Intervention de Jean Desessard

Réunion du 4 décembre 2010 à 14h30
Loi de finances pour 2011 — Santé

Photo de Jean DesessardJean Desessard :

… le principe de précaution devrait être également appliqué dans le domaine de la santé, ce qui permettrait d’éviter, à terme, des dépenses plus lourdes.

Il faut agir fortement sur les causes des maladies, qui sont de plus en plus souvent liées à la mauvaise qualité de l’air, de l’eau, de nos aliments, à nos modes de vie.

Mais la prévention fait partie d’une autre approche de la santé, une approche globale, qui mettrait l’accent sur l’éducation en matière de santé, qui s’appuierait sur une médecine du travail indépendante et proposerait une meilleure offre de soins sur l’ensemble du territoire. Manifestement, vous ne souscrivez pas à cette approche, madame la secrétaire d'État.

Après avoir tenté de faire passer un cavalier législatif sur la médecine du travail, censuré par le Conseil Constitutionnel, rien n’arrête le Gouvernement.

La semaine dernière, c’est l’Agence nationale pour l’amélioration des conditions de travail, l’ANACT, chargée de proposer des solutions pour améliorer les conditions de travail et prévenir le stress et les pénibilités, qui a vu son budget diminuer de 10 %. Quel cynisme, alors que votre ministère regroupe désormais santé et travail ! De plus, c’est en contradiction avec les conclusions du rapport d’information sénatorial sur le stress au travail !

Et où en est-on de l’instance de garantie de l’indépendance de l’expertise demandée par le Grenelle 1 ? Le texte évoquait une « instance d’appel en cas d’expertises contradictoires ». Une telle structure aurait eu une utilité certaine dans la gestion de la grippe A/H1N1 et aurait peut-être évité que des conseillers à la solde des grands groupes pharmaceutiques ne se laissent entraîner dans un conflit d’intérêt en surestimant les commandes de vaccin et en entretenant un mensonge d’État.

Un rapport sur l’opportunité de créer cette instance de garantie devait être remis par le Gouvernement au Parlement en août dernier. Or toujours rien ! J’aimerais savoir où nous en sommes, ou, plutôt, j’aimerais savoir où vous en êtes, madame la secrétaire d'État.

Et pendant ce temps, la part des frais de santé augmente dans le budget des ménages, surtout, évidemment, chez les plus modestes et chez ceux qui souffrent de pathologies chroniques.

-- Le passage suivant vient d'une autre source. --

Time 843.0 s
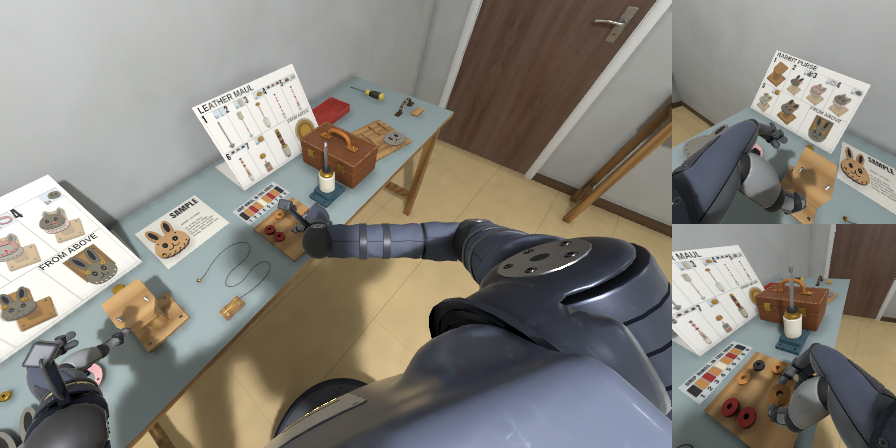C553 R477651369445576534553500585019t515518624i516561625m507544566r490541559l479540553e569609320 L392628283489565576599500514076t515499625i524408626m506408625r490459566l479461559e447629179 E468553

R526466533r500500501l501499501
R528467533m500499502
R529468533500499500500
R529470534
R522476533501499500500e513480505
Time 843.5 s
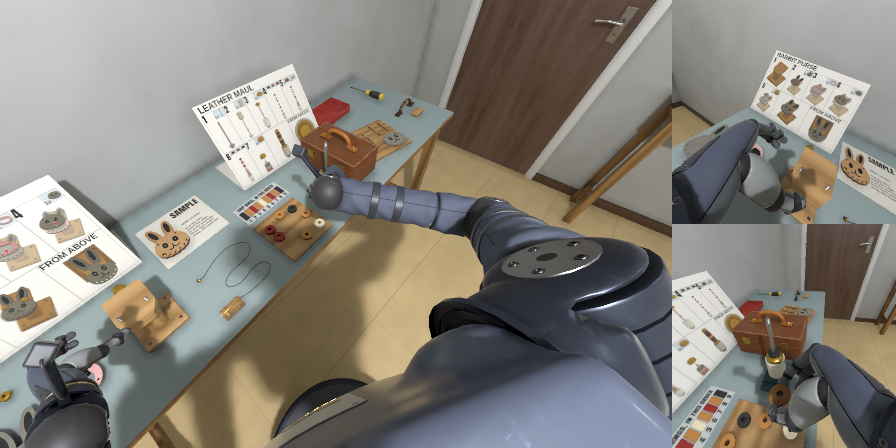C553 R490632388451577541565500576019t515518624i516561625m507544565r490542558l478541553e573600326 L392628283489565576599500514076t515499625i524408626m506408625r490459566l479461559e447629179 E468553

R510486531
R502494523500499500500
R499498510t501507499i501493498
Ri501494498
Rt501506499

Par ailleurs, les crédits de personnels ne sont pas abordés dans cette mission, mais une chose est sûre : nos hôpitaux manquent de personnels. Entre les centres IVG qui ferment et l’AP-HP qui subit des réductions drastiques d’infirmiers et de médecins, comment assurer un service public de qualité ?

Au-delà d’un service public de qualité, est-ce trop demander que ce service soit accessible à tous ?

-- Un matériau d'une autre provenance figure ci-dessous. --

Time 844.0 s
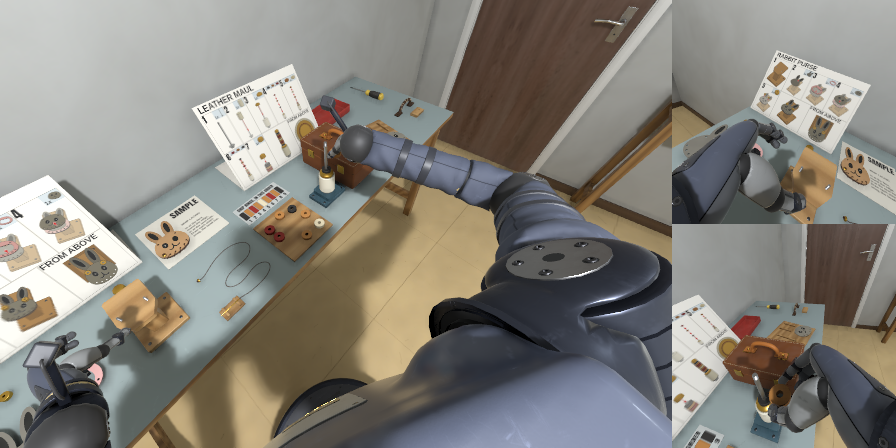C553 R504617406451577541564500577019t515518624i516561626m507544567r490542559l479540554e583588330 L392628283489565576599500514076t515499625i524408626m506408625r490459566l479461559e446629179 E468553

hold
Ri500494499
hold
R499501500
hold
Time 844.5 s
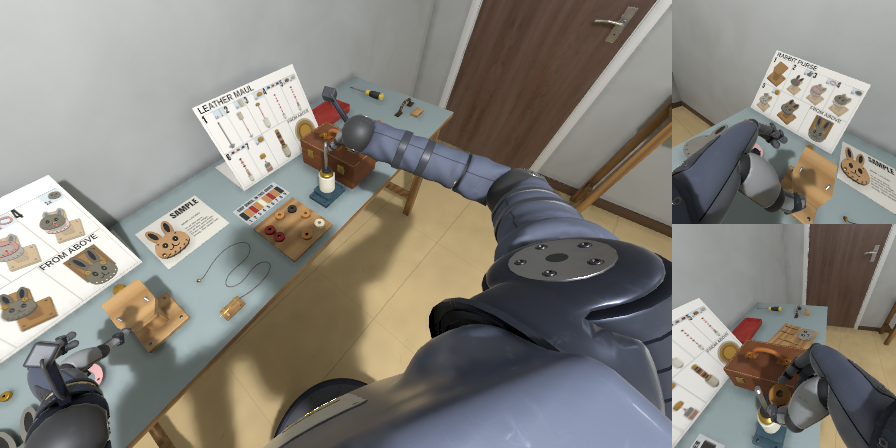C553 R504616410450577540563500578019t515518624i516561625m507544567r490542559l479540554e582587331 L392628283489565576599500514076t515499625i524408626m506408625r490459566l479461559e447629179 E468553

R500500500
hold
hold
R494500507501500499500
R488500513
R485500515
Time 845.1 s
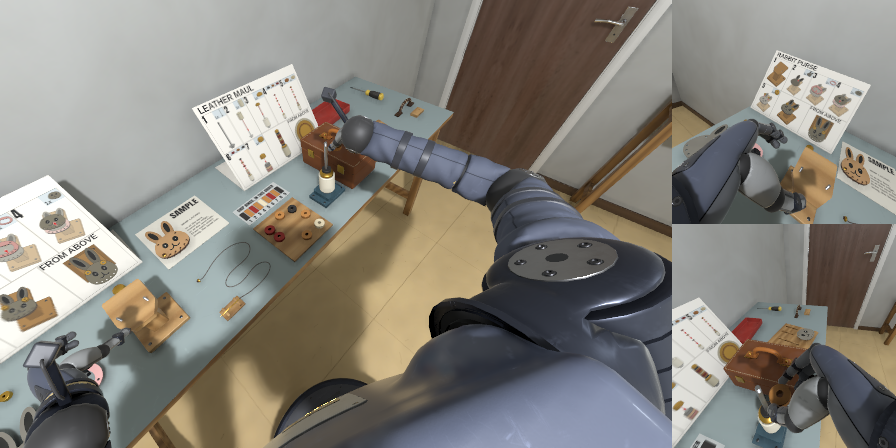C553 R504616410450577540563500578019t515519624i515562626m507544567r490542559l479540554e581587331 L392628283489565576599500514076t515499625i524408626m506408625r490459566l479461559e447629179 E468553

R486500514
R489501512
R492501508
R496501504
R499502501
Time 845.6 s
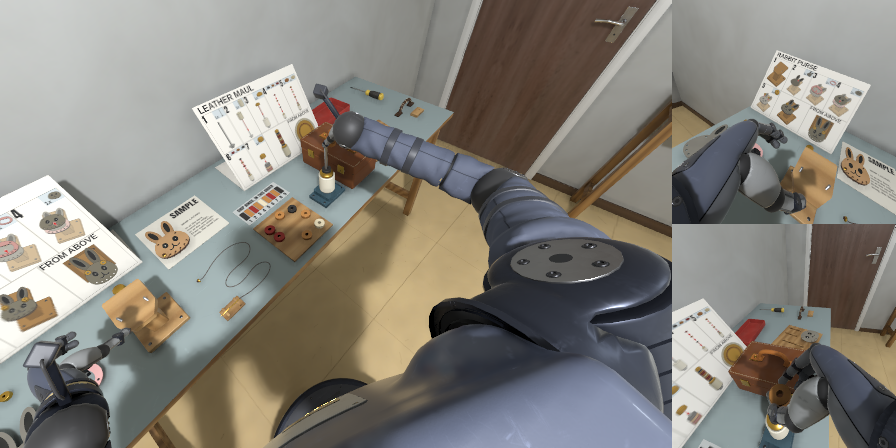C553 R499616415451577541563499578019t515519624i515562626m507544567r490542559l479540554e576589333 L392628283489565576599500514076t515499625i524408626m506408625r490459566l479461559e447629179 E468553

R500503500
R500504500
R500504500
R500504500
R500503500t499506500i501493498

Dans le programme Protection maladie, la majorité présidentielle s’en prend à l’aide médicale de l’État, l’AME, qui bénéficie aux personnes en situation irrégulière vivant en France et dont les revenus ne dépassent pas 634 euros par mois.

Parmi les bénéficiaires de l’AME, les pathologies graves sont surreprésentées, tels les problèmes neurologiques, cardiaques et le VIH.

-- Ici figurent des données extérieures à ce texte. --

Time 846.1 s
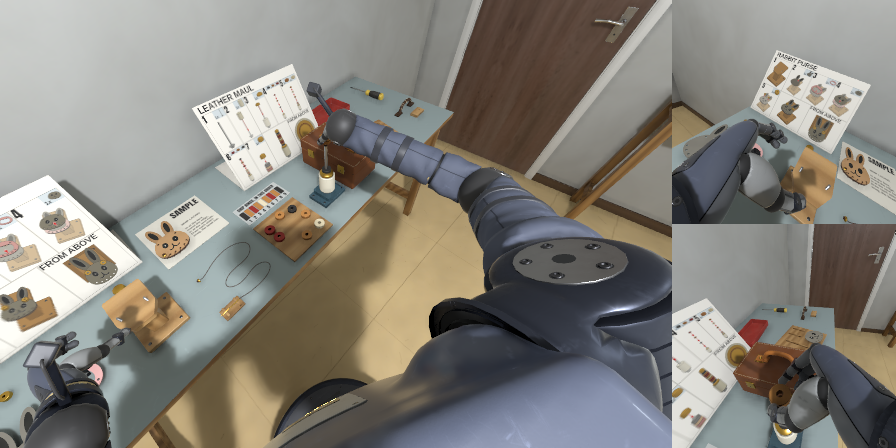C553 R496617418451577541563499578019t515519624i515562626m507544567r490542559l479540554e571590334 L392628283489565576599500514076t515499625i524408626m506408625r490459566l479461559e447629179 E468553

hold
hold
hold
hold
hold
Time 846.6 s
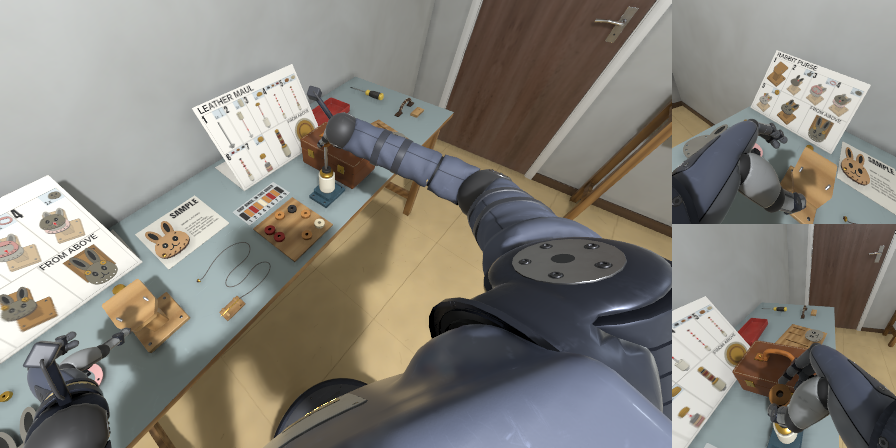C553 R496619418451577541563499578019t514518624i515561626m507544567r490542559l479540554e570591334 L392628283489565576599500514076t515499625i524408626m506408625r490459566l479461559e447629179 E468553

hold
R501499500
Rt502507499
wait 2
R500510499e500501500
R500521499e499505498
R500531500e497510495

Comme l’indique M. Jégou dans son rapport, les dépenses d’AME « répondent à un double objectif humanitaire et de santé publique ».

Je précise d’ailleurs que le montant de ces dépenses s’élevait, en 2009, à 540 millions d’euros, ce qui représente moins de 0, 3 % des 160 milliards d’euros de dépenses de la branche maladie de la sécurité sociale.

Chers collègues, comptez-vous sincèrement restreindre l’accès aux soins pour ces personnes qui vivent déjà dans une extrême précarité ?

Vous savez pertinemment, et le rapporteur lui-même l’a souligné, qu’obliger des malades insolvables à payer aurait pour effet de les faire renoncer à ces soins.